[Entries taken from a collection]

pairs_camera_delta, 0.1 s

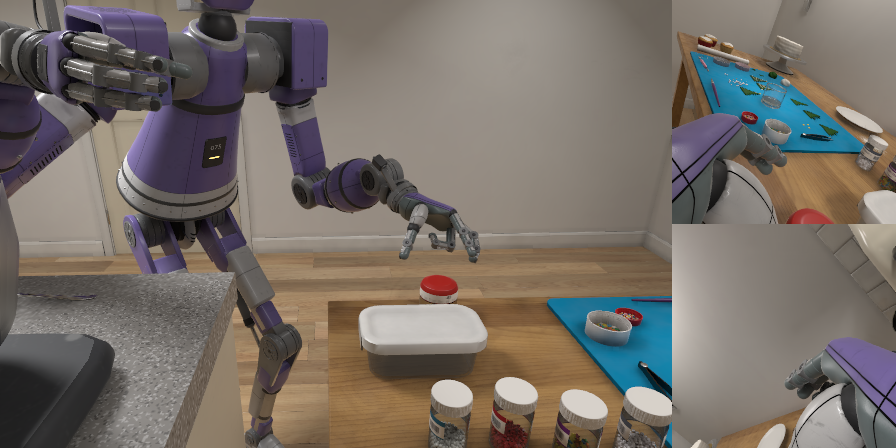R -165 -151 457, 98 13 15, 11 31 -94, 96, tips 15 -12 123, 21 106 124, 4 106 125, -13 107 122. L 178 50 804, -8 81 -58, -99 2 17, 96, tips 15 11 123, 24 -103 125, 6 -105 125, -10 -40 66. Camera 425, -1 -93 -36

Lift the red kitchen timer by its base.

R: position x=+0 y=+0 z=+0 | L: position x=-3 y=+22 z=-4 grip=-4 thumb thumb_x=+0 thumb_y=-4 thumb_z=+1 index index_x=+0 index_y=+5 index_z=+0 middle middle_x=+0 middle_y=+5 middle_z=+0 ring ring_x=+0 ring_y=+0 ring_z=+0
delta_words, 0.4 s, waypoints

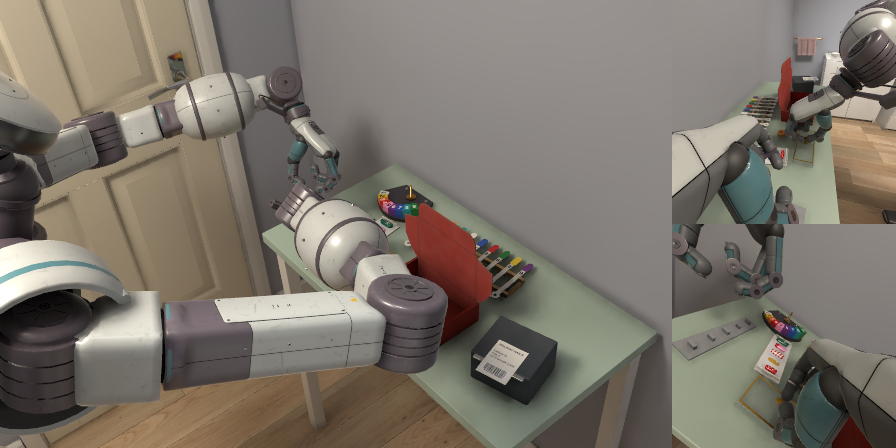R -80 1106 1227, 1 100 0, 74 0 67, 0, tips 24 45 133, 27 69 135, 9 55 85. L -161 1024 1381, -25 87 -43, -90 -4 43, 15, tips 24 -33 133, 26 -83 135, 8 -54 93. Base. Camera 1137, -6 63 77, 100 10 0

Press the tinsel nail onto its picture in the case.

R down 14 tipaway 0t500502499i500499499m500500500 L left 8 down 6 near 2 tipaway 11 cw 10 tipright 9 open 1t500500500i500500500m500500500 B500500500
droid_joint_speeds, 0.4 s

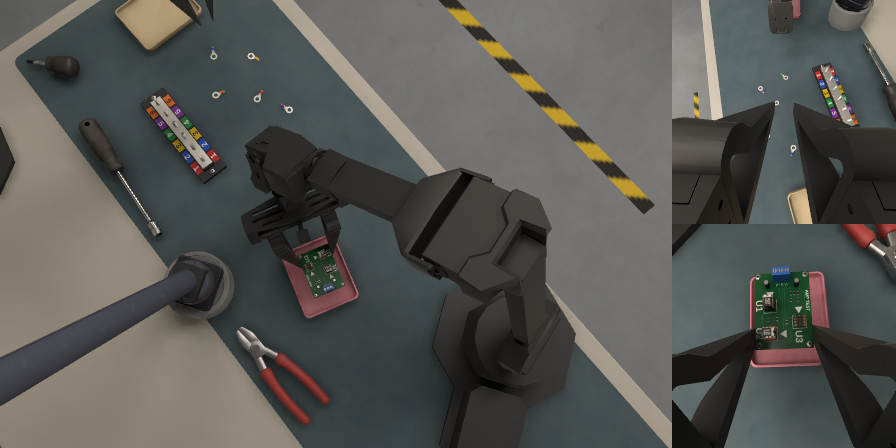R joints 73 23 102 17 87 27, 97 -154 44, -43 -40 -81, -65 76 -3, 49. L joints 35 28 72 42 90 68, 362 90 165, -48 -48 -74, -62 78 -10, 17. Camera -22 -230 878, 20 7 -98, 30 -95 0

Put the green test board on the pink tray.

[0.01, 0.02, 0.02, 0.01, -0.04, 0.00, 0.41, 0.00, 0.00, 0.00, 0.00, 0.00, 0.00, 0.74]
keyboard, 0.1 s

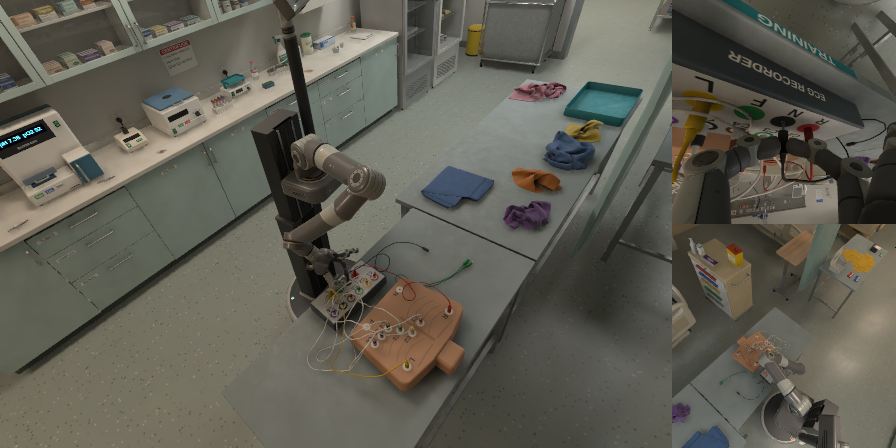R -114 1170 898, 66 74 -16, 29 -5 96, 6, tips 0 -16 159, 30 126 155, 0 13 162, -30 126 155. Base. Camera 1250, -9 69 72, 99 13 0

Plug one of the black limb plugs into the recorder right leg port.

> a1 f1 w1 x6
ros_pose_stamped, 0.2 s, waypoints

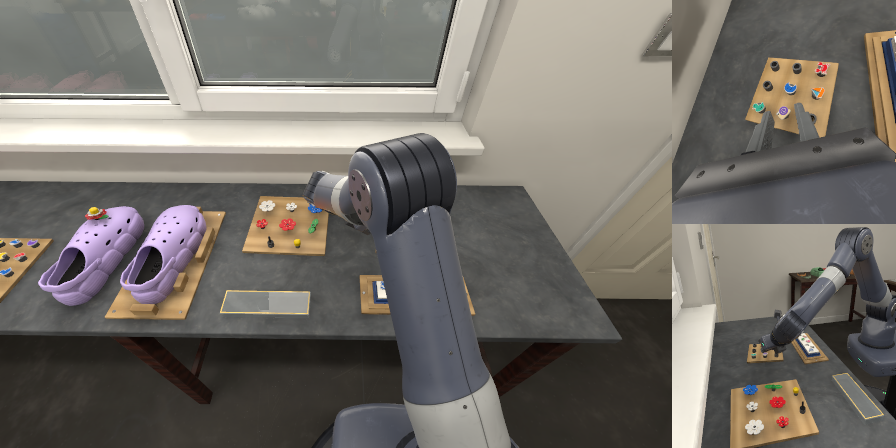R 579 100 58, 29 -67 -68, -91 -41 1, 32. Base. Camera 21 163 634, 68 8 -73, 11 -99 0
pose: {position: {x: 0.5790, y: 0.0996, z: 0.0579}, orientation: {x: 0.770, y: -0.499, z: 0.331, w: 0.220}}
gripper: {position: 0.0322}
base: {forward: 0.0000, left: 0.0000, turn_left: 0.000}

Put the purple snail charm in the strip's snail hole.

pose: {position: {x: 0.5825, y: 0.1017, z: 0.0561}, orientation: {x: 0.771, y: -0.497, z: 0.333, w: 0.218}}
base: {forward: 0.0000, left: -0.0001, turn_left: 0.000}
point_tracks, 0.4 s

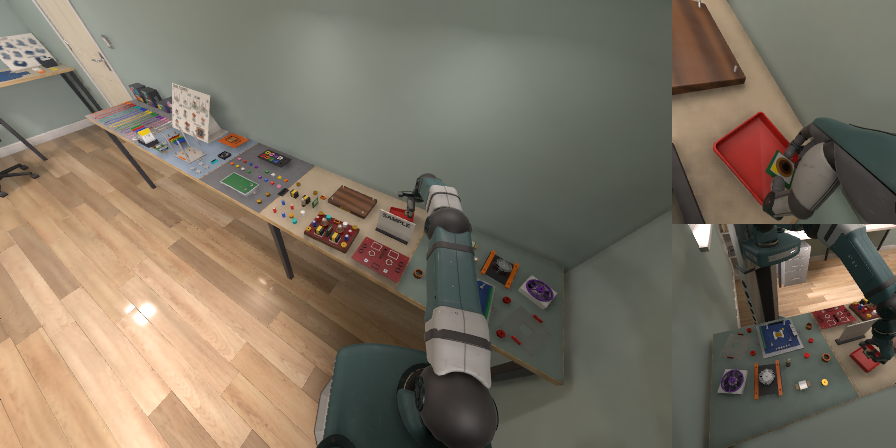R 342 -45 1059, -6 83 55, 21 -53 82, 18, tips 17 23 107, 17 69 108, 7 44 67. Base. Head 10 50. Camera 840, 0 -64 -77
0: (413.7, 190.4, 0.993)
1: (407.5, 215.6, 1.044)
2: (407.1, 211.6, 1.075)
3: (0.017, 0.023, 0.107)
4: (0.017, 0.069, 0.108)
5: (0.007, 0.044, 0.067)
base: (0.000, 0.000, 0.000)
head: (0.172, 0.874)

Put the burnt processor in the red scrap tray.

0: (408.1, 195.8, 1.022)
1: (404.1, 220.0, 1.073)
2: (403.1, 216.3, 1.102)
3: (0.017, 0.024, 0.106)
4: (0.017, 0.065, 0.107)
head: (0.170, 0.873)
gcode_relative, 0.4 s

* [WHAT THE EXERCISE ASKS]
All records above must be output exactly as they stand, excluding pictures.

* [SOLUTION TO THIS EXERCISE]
pairs_camera_delta, 0.1 s

R -165 -151 457, 98 13 15, 11 31 -94, 96, tips 15 -12 123, 21 106 124, 4 106 125, -13 107 122. L 178 50 804, -8 81 -58, -99 2 17, 96, tips 15 11 123, 24 -103 125, 6 -105 125, -10 -40 66. Camera 425, -1 -93 -36

Lift the red kitchen timer by its base.

R: position x=+0 y=+0 z=+0 | L: position x=-3 y=+22 z=-4 grip=-4 thumb thumb_x=+0 thumb_y=-4 thumb_z=+1 index index_x=+0 index_y=+5 index_z=+0 middle middle_x=+0 middle_y=+5 middle_z=+0 ring ring_x=+0 ring_y=+0 ring_z=+0
delta_words, 0.4 s, waypoints

R -80 1106 1227, 1 100 0, 74 0 67, 0, tips 24 45 133, 27 69 135, 9 55 85. L -161 1024 1381, -25 87 -43, -90 -4 43, 15, tips 24 -33 133, 26 -83 135, 8 -54 93. Base. Camera 1137, -6 63 77, 100 10 0

Press the tinsel nail onto its picture in the case.

R down 14 tipaway 0t500502499i500499499m500500500 L left 8 down 6 near 2 tipaway 11 cw 10 tipright 9 open 1t500500500i500500500m500500500 B500500500
droid_joint_speeds, 0.4 s

R joints 73 23 102 17 87 27, 97 -154 44, -43 -40 -81, -65 76 -3, 49. L joints 35 28 72 42 90 68, 362 90 165, -48 -48 -74, -62 78 -10, 17. Camera -22 -230 878, 20 7 -98, 30 -95 0

Put the green test board on the pink tray.

[0.01, 0.02, 0.02, 0.01, -0.04, 0.00, 0.41, 0.00, 0.00, 0.00, 0.00, 0.00, 0.00, 0.74]
keyboard, 0.1 s

R -114 1170 898, 66 74 -16, 29 -5 96, 6, tips 0 -16 159, 30 126 155, 0 13 162, -30 126 155. Base. Camera 1250, -9 69 72, 99 13 0

Plug one of the black limb plugs into the recorder right leg port.

> a1 f1 w1 x6
ros_pose_stamped, 0.2 s, waypoints

R 579 100 58, 29 -67 -68, -91 -41 1, 32. Base. Camera 21 163 634, 68 8 -73, 11 -99 0
pose: {position: {x: 0.5790, y: 0.0996, z: 0.0579}, orientation: {x: 0.770, y: -0.499, z: 0.331, w: 0.220}}
gripper: {position: 0.0322}
base: {forward: 0.0000, left: 0.0000, turn_left: 0.000}

Put the purple snail charm in the strip's snail hole.

pose: {position: {x: 0.5825, y: 0.1017, z: 0.0561}, orientation: {x: 0.771, y: -0.497, z: 0.333, w: 0.218}}
base: {forward: 0.0000, left: -0.0001, turn_left: 0.000}
point_tracks, 0.4 s

R 342 -45 1059, -6 83 55, 21 -53 82, 18, tips 17 23 107, 17 69 108, 7 44 67. Base. Head 10 50. Camera 840, 0 -64 -77
0: (413.7, 190.4, 0.993)
1: (407.5, 215.6, 1.044)
2: (407.1, 211.6, 1.075)
3: (0.017, 0.023, 0.107)
4: (0.017, 0.069, 0.108)
5: (0.007, 0.044, 0.067)
base: (0.000, 0.000, 0.000)
head: (0.172, 0.874)

Put the burnt processor in the red scrap tray.

0: (408.1, 195.8, 1.022)
1: (404.1, 220.0, 1.073)
2: (403.1, 216.3, 1.102)
3: (0.017, 0.024, 0.106)
4: (0.017, 0.065, 0.107)
head: (0.170, 0.873)
gcode_relative, 0.4 s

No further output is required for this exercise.